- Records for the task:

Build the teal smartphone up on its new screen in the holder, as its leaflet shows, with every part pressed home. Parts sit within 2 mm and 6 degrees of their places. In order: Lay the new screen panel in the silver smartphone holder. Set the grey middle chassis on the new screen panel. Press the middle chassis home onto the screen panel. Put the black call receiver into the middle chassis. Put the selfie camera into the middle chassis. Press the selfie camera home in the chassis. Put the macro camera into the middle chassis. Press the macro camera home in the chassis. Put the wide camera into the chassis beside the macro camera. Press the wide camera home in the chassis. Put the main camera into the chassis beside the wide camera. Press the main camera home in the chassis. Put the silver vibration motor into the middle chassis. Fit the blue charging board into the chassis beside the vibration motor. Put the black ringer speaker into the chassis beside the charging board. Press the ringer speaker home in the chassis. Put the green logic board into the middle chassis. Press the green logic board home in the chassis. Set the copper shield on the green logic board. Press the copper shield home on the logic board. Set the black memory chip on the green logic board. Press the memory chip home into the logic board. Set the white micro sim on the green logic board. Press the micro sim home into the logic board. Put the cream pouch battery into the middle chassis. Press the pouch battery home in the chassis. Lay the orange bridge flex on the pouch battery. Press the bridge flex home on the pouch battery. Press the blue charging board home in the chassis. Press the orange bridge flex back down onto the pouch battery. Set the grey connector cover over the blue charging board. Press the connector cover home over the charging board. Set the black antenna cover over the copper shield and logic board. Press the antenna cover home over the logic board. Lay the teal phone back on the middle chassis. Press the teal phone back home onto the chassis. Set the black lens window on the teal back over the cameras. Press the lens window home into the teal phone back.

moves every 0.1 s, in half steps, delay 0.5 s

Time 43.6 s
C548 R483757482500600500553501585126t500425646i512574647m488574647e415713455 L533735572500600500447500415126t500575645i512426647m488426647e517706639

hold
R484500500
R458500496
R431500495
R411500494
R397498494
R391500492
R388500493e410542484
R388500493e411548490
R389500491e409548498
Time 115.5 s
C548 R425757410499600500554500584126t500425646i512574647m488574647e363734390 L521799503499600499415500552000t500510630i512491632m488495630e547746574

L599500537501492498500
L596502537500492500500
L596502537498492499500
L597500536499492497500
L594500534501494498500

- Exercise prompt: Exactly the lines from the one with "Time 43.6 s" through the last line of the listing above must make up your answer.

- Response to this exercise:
Time 43.6 s
C548 R483757482500600500553501585126t500425646i512574647m488574647e415713455 L533735572500600500447500415126t500575645i512426647m488426647e517706639

hold
R484500500
R458500496
R431500495
R411500494
R397498494
R391500492
R388500493e410542484
R388500493e411548490
R389500491e409548498
Time 115.5 s
C548 R425757410499600500554500584126t500425646i512574647m488574647e363734390 L521799503499600499415500552000t500510630i512491632m488495630e547746574

L599500537501492498500
L596502537500492500500
L596502537498492499500
L597500536499492497500
L594500534501494498500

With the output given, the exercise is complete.